But not too far to be impervious to the probing tongue and fingers, which searched for the small islands of skin, and the nerve ends, which I needed to reach to be able to communicate the messages of warmth and electricity to the receptors in the brain, which in turn sent their own messages of pleasure, to great effect.
It was so very real, and every night I had to get up, go into the bottom bathroom and clean myself up.
Our lovemaking was so very intense and I can still see her today as she opened her legs so wide and welcoming to allow me to enter, her lips swollen, wet and slightly parted in anticipation.
Then as soon as I entered her, her arms and legs clamped around my body, imprisoning me inside her, and as she came, I’d put my ear against her mouth, so that I could hear those beautiful words as she told me, time and time again what a good son I was, and how much she loved me.
She still thought that I was Dad, but I knew who it was that I was making love to.
Things happen in dreams that cannot in real life, and one of them was that as I was making love to her, I would depart from my body and move down to between her legs, as the camera would have done so, as it sought out ‘the money shot.’

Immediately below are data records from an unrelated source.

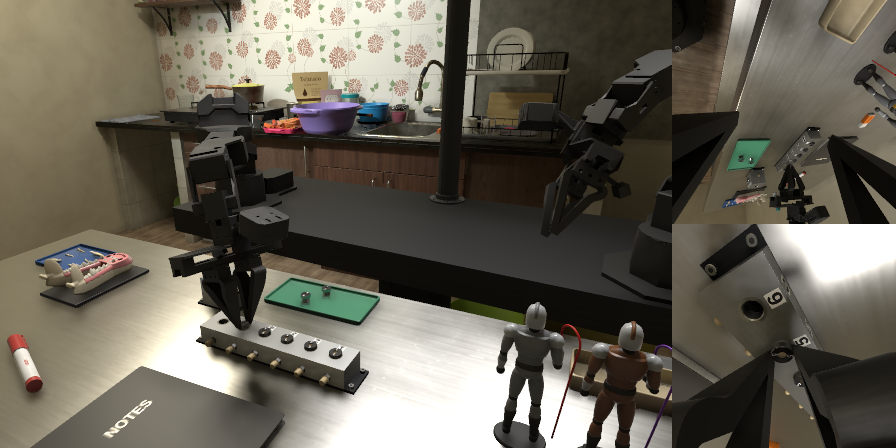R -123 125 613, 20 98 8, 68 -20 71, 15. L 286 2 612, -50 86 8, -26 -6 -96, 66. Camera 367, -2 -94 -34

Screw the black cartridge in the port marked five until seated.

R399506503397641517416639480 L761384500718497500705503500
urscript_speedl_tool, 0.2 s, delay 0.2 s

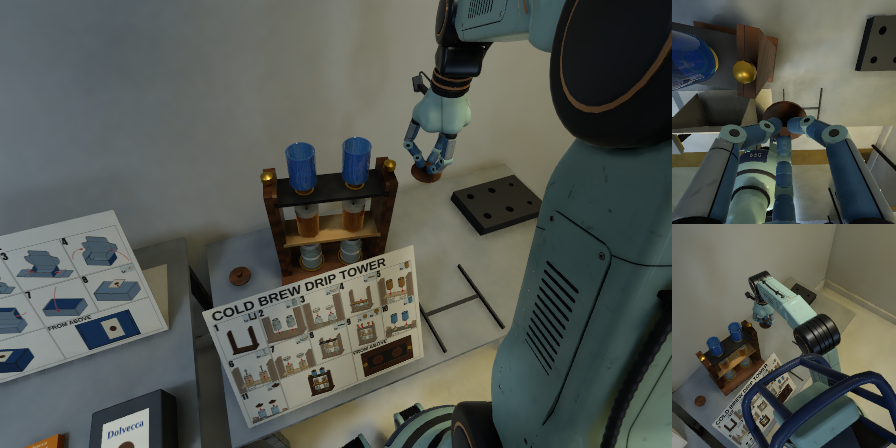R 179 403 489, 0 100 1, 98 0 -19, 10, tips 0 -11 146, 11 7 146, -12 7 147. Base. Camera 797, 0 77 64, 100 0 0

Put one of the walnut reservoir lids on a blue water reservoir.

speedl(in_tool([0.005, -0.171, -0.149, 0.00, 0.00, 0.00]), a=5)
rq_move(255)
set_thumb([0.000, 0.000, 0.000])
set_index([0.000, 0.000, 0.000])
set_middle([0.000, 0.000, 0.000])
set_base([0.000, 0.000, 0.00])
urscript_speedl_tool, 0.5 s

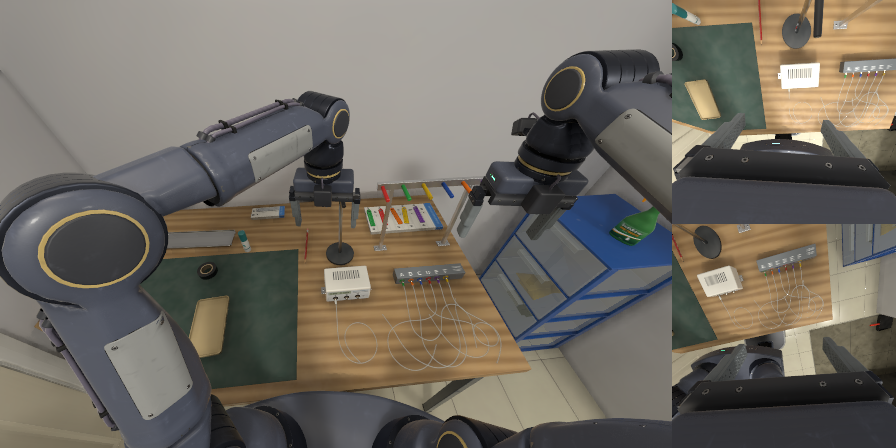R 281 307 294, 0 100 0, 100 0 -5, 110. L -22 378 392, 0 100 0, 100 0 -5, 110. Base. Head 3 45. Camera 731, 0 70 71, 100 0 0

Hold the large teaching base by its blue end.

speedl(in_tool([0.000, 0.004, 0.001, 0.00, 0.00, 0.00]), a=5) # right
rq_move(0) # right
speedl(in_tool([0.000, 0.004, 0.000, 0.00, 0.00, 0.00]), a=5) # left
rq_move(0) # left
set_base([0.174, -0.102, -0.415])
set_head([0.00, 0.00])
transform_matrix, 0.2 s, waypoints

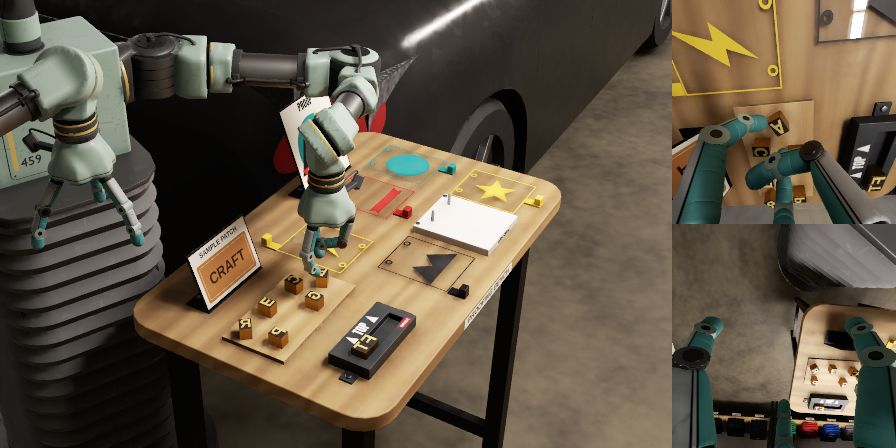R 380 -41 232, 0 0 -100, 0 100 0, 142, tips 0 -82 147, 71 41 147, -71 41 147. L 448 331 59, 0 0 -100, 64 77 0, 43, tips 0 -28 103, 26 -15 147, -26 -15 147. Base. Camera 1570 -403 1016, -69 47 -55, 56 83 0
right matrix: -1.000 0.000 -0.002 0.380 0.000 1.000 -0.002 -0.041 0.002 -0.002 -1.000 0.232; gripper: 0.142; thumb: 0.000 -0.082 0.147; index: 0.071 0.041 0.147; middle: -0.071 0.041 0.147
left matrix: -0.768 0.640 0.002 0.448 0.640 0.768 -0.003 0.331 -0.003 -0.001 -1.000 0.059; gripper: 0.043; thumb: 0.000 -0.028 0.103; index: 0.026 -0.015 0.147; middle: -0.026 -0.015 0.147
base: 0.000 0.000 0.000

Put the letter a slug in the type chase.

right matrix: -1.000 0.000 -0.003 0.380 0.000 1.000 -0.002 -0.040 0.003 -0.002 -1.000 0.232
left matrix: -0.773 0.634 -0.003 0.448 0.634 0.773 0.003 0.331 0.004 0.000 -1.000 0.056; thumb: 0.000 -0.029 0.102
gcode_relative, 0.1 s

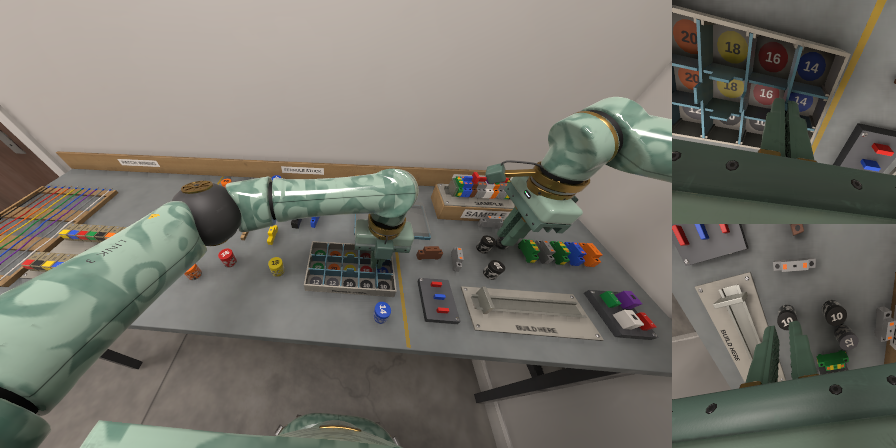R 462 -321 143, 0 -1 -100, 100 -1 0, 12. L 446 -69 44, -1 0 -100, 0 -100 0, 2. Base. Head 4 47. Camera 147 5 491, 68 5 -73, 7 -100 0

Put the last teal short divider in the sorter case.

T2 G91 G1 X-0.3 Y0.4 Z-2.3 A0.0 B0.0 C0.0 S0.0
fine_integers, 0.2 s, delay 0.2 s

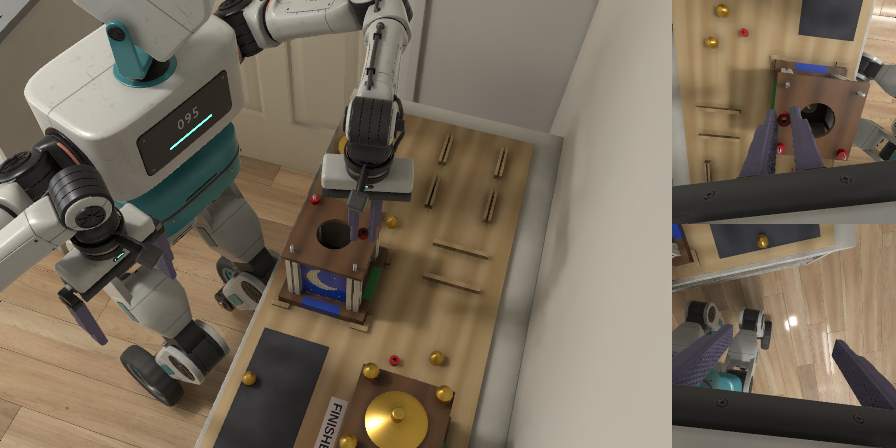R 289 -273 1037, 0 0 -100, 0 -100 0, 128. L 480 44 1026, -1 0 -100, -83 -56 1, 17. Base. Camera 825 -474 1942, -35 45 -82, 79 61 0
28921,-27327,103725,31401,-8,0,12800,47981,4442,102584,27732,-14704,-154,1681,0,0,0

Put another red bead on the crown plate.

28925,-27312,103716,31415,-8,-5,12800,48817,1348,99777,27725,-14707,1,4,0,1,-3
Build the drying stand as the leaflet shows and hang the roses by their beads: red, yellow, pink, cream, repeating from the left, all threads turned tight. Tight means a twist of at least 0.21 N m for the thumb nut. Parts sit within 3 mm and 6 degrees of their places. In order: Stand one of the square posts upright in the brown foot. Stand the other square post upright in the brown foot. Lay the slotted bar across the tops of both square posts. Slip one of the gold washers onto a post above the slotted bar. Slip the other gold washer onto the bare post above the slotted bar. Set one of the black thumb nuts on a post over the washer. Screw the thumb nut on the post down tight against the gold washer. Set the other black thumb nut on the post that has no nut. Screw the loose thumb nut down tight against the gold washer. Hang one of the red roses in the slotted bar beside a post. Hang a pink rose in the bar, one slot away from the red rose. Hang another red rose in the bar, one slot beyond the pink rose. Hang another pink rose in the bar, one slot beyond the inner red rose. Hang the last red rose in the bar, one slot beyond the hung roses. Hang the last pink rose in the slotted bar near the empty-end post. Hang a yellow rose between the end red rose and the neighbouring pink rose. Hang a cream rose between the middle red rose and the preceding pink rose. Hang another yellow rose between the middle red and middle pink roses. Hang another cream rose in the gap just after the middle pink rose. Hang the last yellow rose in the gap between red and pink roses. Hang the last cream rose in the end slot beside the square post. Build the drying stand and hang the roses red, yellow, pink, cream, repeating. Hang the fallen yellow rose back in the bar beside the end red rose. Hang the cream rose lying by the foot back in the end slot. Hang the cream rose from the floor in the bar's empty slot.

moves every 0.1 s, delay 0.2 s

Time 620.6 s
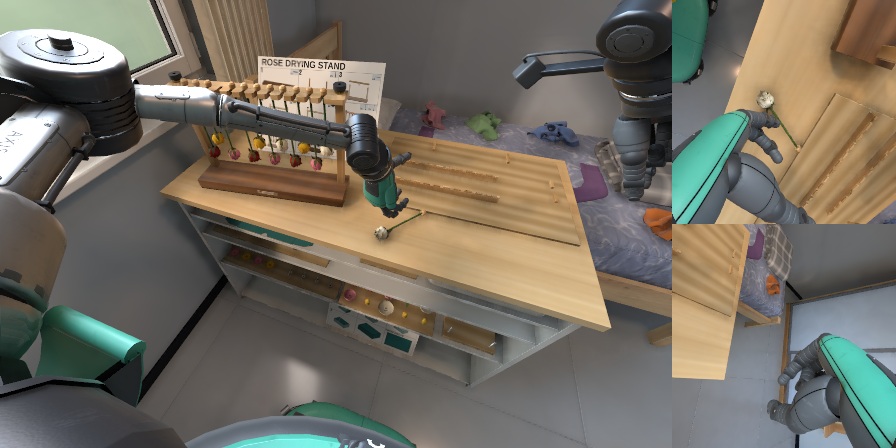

From there I would see as I thrust myself into her, until the moment that I fired streams of high voltage liquid electricity inside her.
Only to then move back into my body again, to be able to feel the effects as the sparks did their work, and were then sent back into me by her finger nails spearing deep into my flesh, as she did some mining of her own.
We made love in every position that I knew of, it was all so languid and sensual, there had never been a coupling like this since Anthony and Cleopatra.
Sometimes in the bathroom cleaning myself up, the feelings were so very real that I’d look at my back in the mirror expecting to see her nail tracks, and blood on me.
Sometimes at work I would think about her, and be able to still taste her in my mouth.
Often many hours after the dream, I could still feel her sharp nails digging into my flesh, and I wouldn’t have been surprised if someone had said to me that I had blood on my shirt it was just so, so real.
The weeks passed and the dreams continued, so that they just became a part of my life, it was a routine. I would kiss her photograph, say “see you in a little while,” go to sleep, have my dream with her, go to the bathroom, clean myself up, go back to sleep, and sometimes dream again. It just became a part of my life, and after a while it seemed so normal.
I thought I was dealing with it a lot better, but four weeks later Mum came to me at night just as I’d got into bed. “Tim, something is still bothering you what is it? Please talk to me about it.”
I just burst into tears, I never cried, nothing got to me I hadn’t cried at Dad’s funeral, nor Grandma’s. But now I did, and like a baby. She just sat there, and after a while said “please tell me.”
“I don’t know if I can.”
“Please tell me, you’ll find it won’t be as bad as you think when we both talk it out.”